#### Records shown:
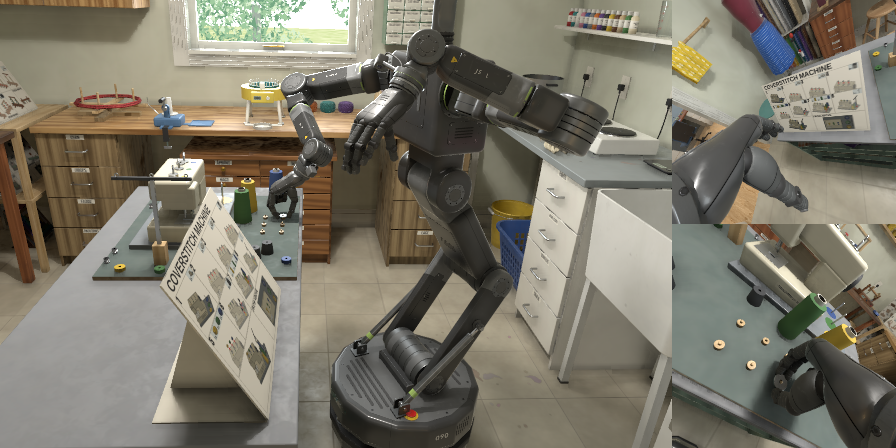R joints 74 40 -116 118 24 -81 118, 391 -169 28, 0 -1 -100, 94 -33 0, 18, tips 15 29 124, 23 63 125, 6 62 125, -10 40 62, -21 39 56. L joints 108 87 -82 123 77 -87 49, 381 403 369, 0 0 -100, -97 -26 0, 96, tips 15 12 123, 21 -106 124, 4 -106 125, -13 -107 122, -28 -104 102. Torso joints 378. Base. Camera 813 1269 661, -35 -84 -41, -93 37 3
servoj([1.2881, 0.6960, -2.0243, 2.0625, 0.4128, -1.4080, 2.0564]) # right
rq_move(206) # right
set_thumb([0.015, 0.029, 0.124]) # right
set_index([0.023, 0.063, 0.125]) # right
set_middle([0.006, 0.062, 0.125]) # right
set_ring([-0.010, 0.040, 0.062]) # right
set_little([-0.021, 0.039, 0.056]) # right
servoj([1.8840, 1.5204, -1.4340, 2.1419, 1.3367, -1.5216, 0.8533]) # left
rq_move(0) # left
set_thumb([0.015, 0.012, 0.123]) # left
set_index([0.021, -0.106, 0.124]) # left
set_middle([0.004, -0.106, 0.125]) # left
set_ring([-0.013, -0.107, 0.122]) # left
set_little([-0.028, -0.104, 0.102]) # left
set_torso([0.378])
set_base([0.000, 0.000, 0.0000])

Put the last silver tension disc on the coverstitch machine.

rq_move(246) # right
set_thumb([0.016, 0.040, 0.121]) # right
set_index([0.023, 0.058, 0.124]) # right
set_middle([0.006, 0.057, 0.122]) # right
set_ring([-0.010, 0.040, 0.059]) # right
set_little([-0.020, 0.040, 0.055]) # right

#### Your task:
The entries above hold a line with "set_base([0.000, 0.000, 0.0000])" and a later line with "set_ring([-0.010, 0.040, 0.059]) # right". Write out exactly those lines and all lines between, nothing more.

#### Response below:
set_base([0.000, 0.000, 0.0000])

Put the last silver tension disc on the coverstitch machine.

rq_move(246) # right
set_thumb([0.016, 0.040, 0.121]) # right
set_index([0.023, 0.058, 0.124]) # right
set_middle([0.006, 0.057, 0.122]) # right
set_ring([-0.010, 0.040, 0.059]) # right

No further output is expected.